- August 9, 2022
- Posted by: admin
- Category: BitCoin, Blockchain, Cryptocurrency, Investments
According to the World Bank, the number of people living in extreme poverty — on less than $1.90 per person per day — has been increasing in the past three years following the effects of COVID-19, rising global conflicts, climate change, and unchecked inflation. For almost 25 years, extreme poverty levels were steadily declining before the disruption caused by the global pandemic. Furthermore, between 75 million and 95 million additional people could be living in extreme poverty in 2022 compared to pre-COVID-19 projections, majorly in developing countries.
The post-COVID period has seen developing countries face more challenges such as high crime rates, rising unemployment, political instability, and corruption, which translates to rising poverty levels.
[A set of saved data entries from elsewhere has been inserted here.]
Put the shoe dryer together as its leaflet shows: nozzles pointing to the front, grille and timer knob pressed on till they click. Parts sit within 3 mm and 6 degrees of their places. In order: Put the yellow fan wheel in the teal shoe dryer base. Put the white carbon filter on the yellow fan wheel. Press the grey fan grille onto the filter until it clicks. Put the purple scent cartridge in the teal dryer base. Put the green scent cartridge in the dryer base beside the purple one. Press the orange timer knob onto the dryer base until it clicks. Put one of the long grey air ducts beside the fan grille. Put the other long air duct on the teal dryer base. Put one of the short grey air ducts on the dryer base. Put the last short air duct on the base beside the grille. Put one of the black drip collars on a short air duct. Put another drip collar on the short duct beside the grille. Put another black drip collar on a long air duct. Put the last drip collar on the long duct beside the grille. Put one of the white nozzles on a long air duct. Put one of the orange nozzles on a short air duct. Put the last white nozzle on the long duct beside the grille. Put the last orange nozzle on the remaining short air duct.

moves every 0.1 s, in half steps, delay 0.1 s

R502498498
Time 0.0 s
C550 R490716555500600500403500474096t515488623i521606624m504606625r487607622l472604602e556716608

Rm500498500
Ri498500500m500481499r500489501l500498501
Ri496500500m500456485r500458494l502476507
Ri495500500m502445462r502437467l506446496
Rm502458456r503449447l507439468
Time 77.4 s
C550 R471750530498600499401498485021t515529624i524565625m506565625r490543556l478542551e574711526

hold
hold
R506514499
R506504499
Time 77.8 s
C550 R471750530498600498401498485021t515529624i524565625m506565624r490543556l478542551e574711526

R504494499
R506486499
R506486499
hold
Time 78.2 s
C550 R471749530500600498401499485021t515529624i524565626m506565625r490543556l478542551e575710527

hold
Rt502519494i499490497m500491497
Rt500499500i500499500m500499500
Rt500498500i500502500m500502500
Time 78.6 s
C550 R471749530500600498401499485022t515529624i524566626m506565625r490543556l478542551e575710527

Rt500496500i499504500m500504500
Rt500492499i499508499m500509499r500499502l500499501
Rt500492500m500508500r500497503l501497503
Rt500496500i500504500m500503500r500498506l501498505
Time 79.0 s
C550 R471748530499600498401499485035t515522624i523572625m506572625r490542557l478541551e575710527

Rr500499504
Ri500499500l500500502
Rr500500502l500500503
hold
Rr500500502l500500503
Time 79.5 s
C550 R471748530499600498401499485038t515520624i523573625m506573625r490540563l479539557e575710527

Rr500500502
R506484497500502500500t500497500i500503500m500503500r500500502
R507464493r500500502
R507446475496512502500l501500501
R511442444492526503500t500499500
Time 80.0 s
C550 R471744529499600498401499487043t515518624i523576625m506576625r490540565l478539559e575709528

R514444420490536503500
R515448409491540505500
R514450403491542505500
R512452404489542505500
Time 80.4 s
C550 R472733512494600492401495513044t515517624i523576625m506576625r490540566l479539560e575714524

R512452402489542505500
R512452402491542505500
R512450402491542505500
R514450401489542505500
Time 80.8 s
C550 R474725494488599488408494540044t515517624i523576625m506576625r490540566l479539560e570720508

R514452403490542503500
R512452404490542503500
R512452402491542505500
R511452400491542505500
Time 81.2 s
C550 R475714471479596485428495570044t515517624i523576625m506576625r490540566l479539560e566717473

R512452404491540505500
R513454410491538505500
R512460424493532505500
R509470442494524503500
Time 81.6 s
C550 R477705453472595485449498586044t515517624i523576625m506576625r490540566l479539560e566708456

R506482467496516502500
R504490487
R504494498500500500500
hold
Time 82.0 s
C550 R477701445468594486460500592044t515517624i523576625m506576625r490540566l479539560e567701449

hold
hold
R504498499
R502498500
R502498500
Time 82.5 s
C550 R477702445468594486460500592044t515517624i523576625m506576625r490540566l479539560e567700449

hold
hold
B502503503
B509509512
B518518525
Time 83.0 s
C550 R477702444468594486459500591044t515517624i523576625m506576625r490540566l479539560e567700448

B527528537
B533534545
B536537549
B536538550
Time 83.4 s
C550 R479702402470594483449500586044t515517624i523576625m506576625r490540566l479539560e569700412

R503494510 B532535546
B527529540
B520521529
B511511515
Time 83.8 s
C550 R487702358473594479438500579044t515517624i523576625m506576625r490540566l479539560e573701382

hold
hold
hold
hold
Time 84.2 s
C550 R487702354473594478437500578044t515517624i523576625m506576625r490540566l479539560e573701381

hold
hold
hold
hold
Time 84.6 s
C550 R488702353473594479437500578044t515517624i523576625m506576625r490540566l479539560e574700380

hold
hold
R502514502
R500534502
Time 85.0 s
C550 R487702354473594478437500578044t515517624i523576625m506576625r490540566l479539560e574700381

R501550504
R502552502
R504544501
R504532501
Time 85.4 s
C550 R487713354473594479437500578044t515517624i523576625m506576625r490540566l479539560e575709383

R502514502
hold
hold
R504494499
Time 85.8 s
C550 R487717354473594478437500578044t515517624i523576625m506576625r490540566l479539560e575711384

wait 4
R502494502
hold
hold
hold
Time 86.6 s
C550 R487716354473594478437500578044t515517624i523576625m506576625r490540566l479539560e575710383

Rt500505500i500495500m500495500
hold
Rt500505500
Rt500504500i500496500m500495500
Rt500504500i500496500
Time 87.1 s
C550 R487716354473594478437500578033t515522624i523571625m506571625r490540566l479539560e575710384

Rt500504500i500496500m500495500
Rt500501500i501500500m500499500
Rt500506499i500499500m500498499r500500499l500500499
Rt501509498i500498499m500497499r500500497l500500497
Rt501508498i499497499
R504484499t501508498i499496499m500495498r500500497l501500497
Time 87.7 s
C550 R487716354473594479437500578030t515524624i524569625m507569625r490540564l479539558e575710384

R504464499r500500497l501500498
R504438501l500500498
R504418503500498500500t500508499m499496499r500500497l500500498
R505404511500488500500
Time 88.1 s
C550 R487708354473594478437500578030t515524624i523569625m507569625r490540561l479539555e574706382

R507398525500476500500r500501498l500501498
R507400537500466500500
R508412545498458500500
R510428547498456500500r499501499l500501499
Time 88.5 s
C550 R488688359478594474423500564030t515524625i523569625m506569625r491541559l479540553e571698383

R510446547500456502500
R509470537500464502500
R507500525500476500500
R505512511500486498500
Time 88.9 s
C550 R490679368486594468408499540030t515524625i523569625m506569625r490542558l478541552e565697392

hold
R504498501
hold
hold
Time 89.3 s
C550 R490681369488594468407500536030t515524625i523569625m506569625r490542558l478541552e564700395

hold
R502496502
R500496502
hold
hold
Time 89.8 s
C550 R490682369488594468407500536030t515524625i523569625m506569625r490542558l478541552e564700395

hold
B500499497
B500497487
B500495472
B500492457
Due to this citizens lack an opportunity to be better, many of whom are unable to find the means to support themselves and their families financially. Notwithstanding, the issues faced in developing countries push the citizens to look for greener pastures elsewhere (mainly in developed countries), draining their own home countries of potential manpower and skills.
To this end, several countries are looking for solutions to the rising poverty, with crypto assets becoming increasingly popular across the globe. According to a seasoned Bitcoiner and co-founder of Philcoin, Dunstan Teo, “Crypto can provide not just a new stream of individual income, but also a new economy for governments to tap into to help rebuild their financial sovereignty”.
The rise of crypto as a legal tender across developing countries
In 2021, the world stood shocked as El Salvador became the first country to accept Bitcoin (BTC) as legal tender and hold Bitcoin as a reserve on the country’s balance sheet. The move opened up the global governments to start considering crypto as a legal tender, with the Central African Republic (CAR) joining the band, making BTC a legal tender earlier this year.
Shortly after, El Salvador’s president, Nayib Bukele, invited monetary authorities and central banks from 44 countries to the country’s Bitcoin Conference. The conference was largely dominated by representatives from African countries and other developing nations, with the meeting discussing “financial inclusion, digital economy, banking the unbanked, the Bitcoin rollout and its benefits in El Salvador.”
Nayib Bukele invited 44 states to the El Salvador Bitcoin Conference in May, 2022. (Image: Nayib Bukele Twitter)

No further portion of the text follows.